1. Two-door type refrigerating appliance (1), comprising:

- a cooling system,

- a cell for fresh food (2), and

- a cell for frozen food (3),

said cooling system comprising at least two evaporators (5,14,31,32), characterized in that at least one section (5) of the evaporator (14,31) cooling said cell for frozen food (3) runs within said cell for frozen food (3).

2. Refrigerating appliance (1) according to claim 1, characterized in that said cell for frozen food (3) has a capacity of less than 60 lt.

3. Refrigerating appliance (1) according to claim 1, characterized in that said cell for frozen food (3) has a volume of less than 30% (thirty percent) of the volume of said cell for fresh food (2).

4. Refrigerating appliance (1) according to claim 1, characterized in that said cell for frozen food (3) is sized in such a way to allow the insertion of a dividing shelf (4) for supporting the food to be placed.

5. Refrigerating appliance (1) according to claim 1, characterized in that said cell for frozen food (3) is sized in such a way to allow the insertion of just one dividing shelf (4).

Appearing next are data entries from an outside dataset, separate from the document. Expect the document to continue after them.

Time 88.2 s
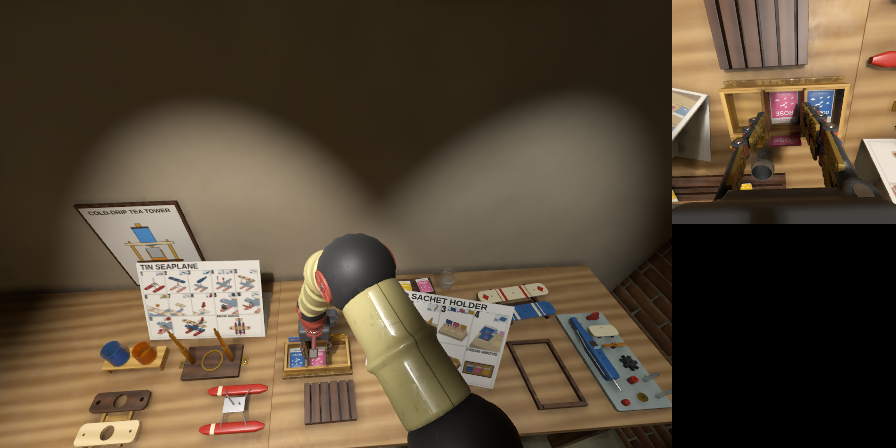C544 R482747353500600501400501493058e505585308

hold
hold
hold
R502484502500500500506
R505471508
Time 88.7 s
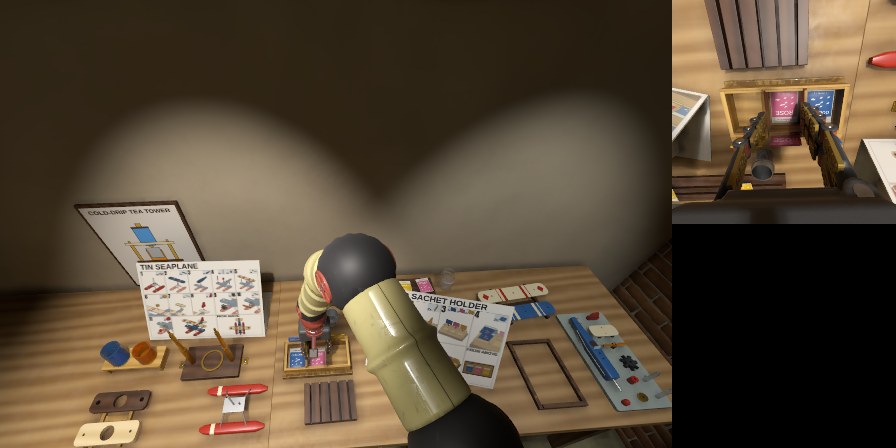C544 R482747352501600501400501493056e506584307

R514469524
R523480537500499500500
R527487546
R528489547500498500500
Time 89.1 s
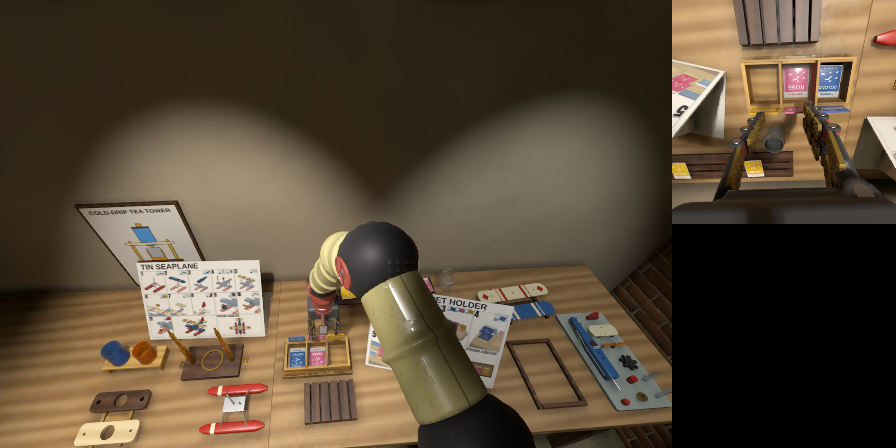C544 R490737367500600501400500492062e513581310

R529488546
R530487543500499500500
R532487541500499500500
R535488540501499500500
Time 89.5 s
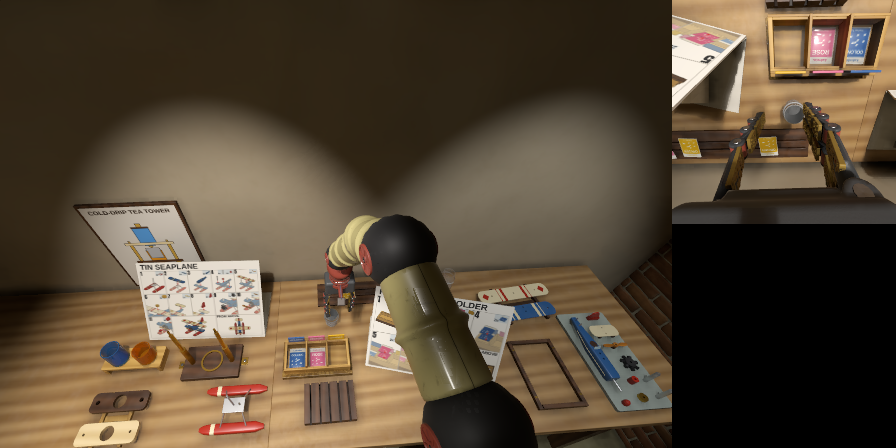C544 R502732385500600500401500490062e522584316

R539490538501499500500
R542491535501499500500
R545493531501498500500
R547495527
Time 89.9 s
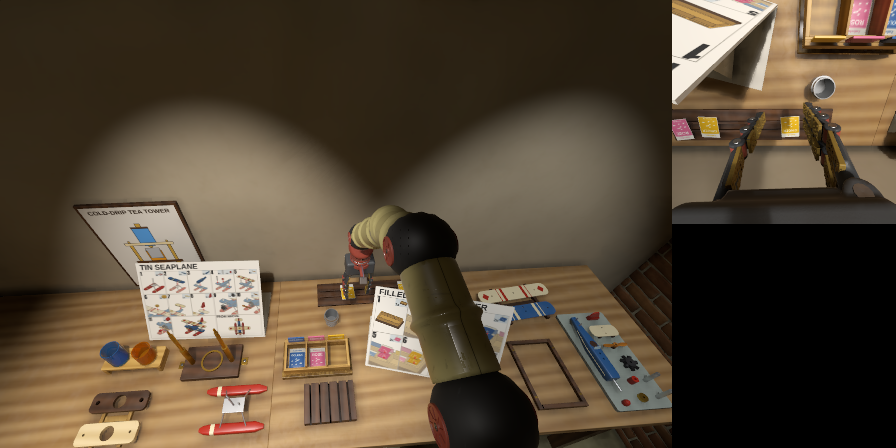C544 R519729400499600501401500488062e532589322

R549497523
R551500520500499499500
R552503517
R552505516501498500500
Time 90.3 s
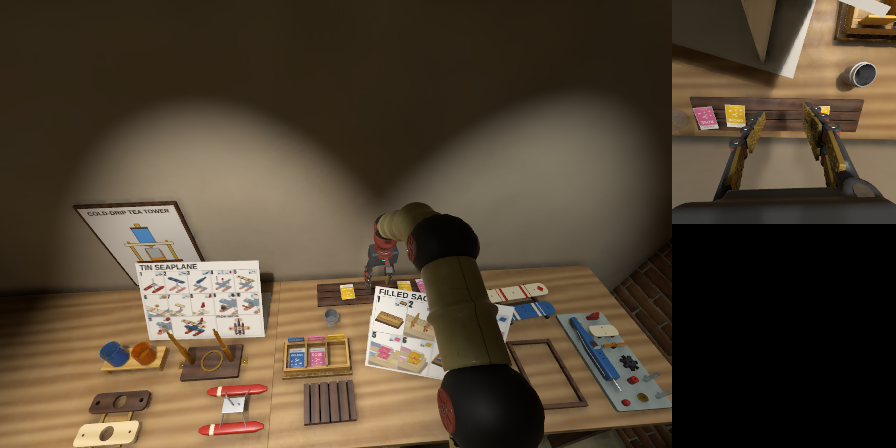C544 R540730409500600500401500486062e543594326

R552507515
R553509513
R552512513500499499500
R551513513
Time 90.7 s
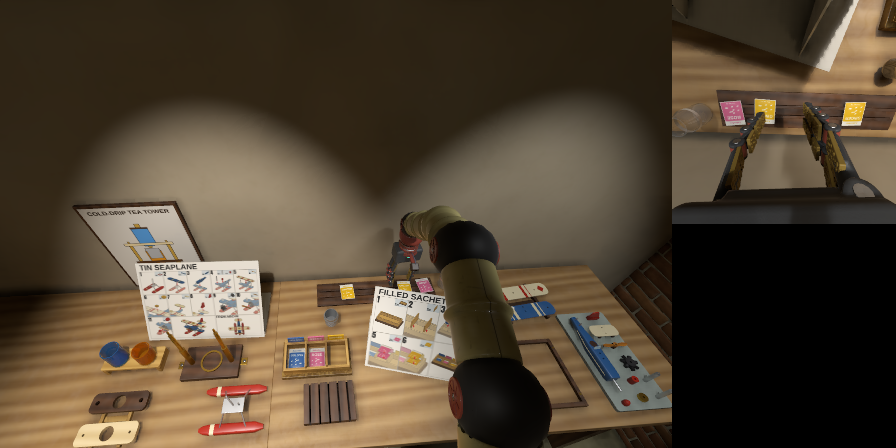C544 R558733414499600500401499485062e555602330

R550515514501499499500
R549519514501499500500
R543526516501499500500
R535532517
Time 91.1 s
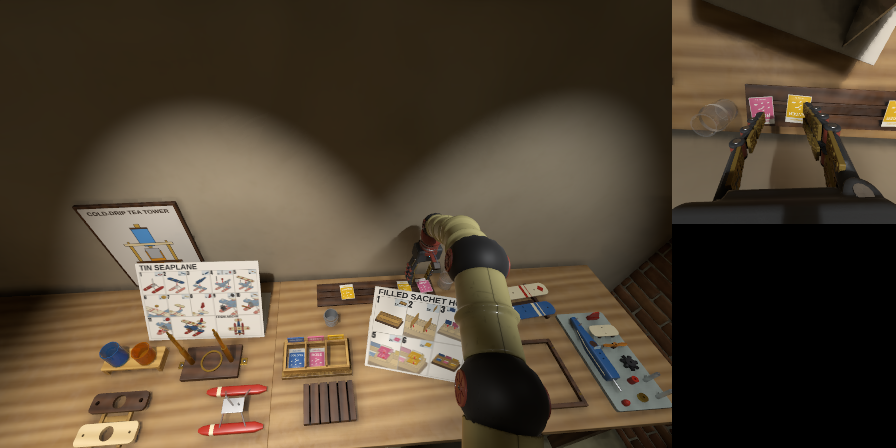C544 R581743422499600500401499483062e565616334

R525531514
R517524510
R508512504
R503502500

6. Refrigerating appliance (1) according to claim 5, characterized in that the height of the spaces (12,13) defined by said dividing shelf (4) within said cell for frozen food (3) is such to allow the placing of food, and in particular is not less than 10 cm.

7. Refrigerating appliance (1) according to one of claims 4 to 6, characterized in that said shelf (4) is provided only by said section (5) of the evaporator (31) running within said cell for frozen food (3).

8. Refrigerating appliance (1) according to one of claims 4 to 6, characterized in that said shelf (4) comprises a food bearing surface on the underside of which said section (5) of the evaporator (31) running within said cell for frozen food (3) is arranged.

9. Refrigerating appliance (1) according to claim 8, characterized in that said food bearing surface is made of a plastic material.

10. Refrigerating appliance (1) according to claim 8, characterized in that said food bearing surface is made of glass.

11. Refrigerating appliance (1) according to one of the previous claims, characterized in that said cooling system comprises means for cooling said cell for frozen food (3) independently from said cell for fresh food (2).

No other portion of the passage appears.